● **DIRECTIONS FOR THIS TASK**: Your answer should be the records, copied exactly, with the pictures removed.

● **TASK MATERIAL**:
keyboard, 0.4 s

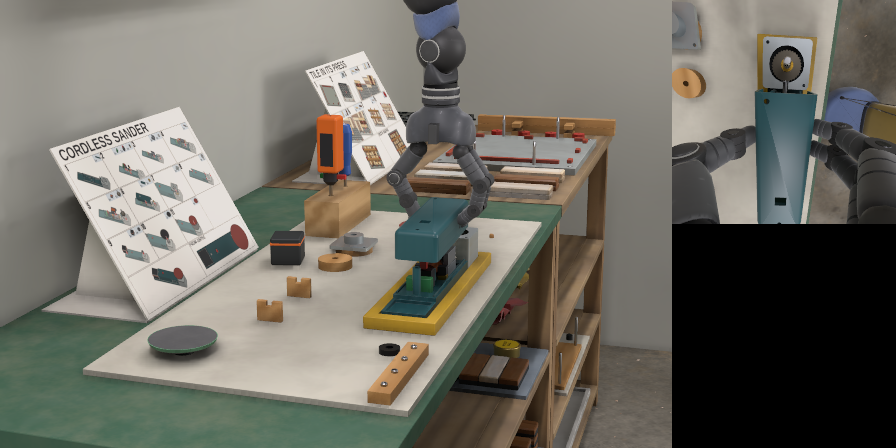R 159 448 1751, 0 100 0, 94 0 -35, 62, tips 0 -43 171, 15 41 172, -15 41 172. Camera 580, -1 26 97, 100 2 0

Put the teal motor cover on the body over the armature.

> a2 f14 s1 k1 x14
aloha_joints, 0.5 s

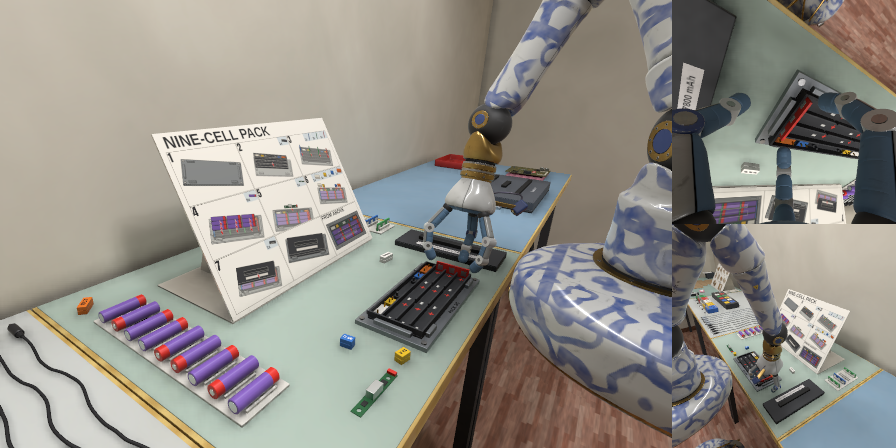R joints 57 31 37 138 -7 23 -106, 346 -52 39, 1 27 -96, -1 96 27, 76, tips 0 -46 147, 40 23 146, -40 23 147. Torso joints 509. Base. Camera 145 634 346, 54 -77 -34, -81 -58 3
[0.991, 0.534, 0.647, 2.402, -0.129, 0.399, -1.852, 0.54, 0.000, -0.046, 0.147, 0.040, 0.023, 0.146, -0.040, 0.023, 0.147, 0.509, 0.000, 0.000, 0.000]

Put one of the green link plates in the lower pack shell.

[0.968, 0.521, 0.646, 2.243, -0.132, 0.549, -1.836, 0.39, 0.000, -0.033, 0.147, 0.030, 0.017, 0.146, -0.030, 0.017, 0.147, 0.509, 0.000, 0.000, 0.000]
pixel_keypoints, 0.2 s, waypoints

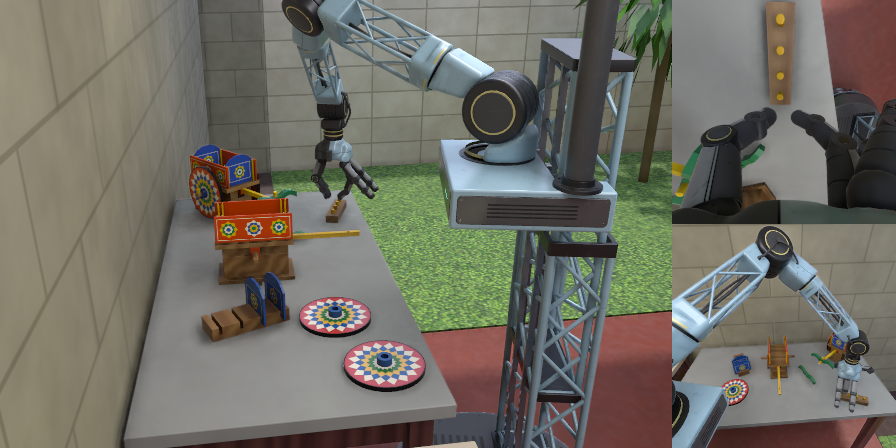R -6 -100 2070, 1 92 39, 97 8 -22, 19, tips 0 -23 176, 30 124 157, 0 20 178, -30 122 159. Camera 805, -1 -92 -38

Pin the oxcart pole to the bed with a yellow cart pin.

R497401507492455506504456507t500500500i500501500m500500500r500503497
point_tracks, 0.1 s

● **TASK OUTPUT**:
keyboard, 0.4 s

R 159 448 1751, 0 100 0, 94 0 -35, 62, tips 0 -43 171, 15 41 172, -15 41 172. Camera 580, -1 26 97, 100 2 0

Put the teal motor cover on the body over the armature.

> a2 f14 s1 k1 x14
aloha_joints, 0.5 s

R joints 57 31 37 138 -7 23 -106, 346 -52 39, 1 27 -96, -1 96 27, 76, tips 0 -46 147, 40 23 146, -40 23 147. Torso joints 509. Base. Camera 145 634 346, 54 -77 -34, -81 -58 3
[0.991, 0.534, 0.647, 2.402, -0.129, 0.399, -1.852, 0.54, 0.000, -0.046, 0.147, 0.040, 0.023, 0.146, -0.040, 0.023, 0.147, 0.509, 0.000, 0.000, 0.000]

Put one of the green link plates in the lower pack shell.

[0.968, 0.521, 0.646, 2.243, -0.132, 0.549, -1.836, 0.39, 0.000, -0.033, 0.147, 0.030, 0.017, 0.146, -0.030, 0.017, 0.147, 0.509, 0.000, 0.000, 0.000]
pixel_keypoints, 0.2 s, waypoints

R -6 -100 2070, 1 92 39, 97 8 -22, 19, tips 0 -23 176, 30 124 157, 0 20 178, -30 122 159. Camera 805, -1 -92 -38

Pin the oxcart pole to the bed with a yellow cart pin.

R497401507492455506504456507t500500500i500501500m500500500r500503497
point_tracks, 0.1 s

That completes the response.